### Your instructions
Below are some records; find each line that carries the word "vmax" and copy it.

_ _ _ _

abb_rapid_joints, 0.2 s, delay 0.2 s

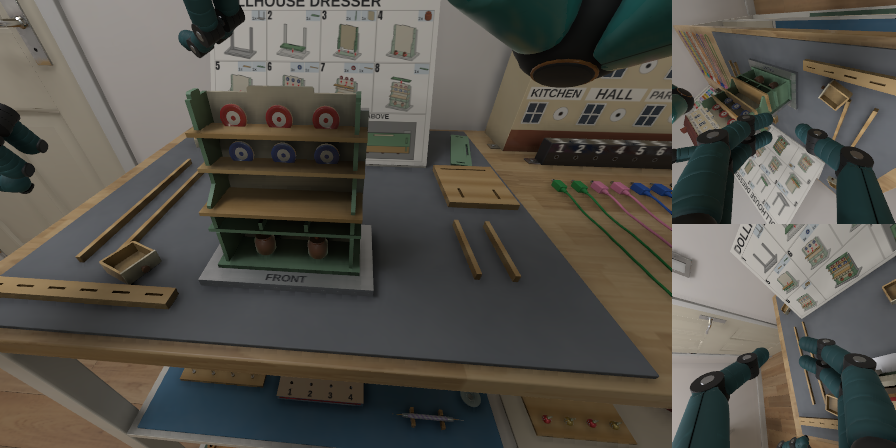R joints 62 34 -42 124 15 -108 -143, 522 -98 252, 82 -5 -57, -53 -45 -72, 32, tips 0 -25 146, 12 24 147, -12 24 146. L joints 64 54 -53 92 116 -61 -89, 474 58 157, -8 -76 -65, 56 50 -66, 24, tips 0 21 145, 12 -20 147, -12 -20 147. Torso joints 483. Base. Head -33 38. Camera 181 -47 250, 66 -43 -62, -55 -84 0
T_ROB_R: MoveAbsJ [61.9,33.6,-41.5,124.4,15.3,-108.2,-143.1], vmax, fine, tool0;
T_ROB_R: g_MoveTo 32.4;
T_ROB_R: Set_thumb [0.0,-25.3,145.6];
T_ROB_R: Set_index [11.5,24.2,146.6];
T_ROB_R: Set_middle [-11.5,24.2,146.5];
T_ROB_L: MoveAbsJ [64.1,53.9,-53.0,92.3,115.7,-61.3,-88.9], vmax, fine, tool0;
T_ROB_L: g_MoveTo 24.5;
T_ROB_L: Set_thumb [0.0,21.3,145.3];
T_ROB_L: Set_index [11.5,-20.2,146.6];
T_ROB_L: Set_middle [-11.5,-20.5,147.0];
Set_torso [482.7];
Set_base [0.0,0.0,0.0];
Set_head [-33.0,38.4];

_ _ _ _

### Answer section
T_ROB_R: MoveAbsJ [61.9,33.6,-41.5,124.4,15.3,-108.2,-143.1], vmax, fine, tool0;
T_ROB_L: MoveAbsJ [64.1,53.9,-53.0,92.3,115.7,-61.3,-88.9], vmax, fine, tool0;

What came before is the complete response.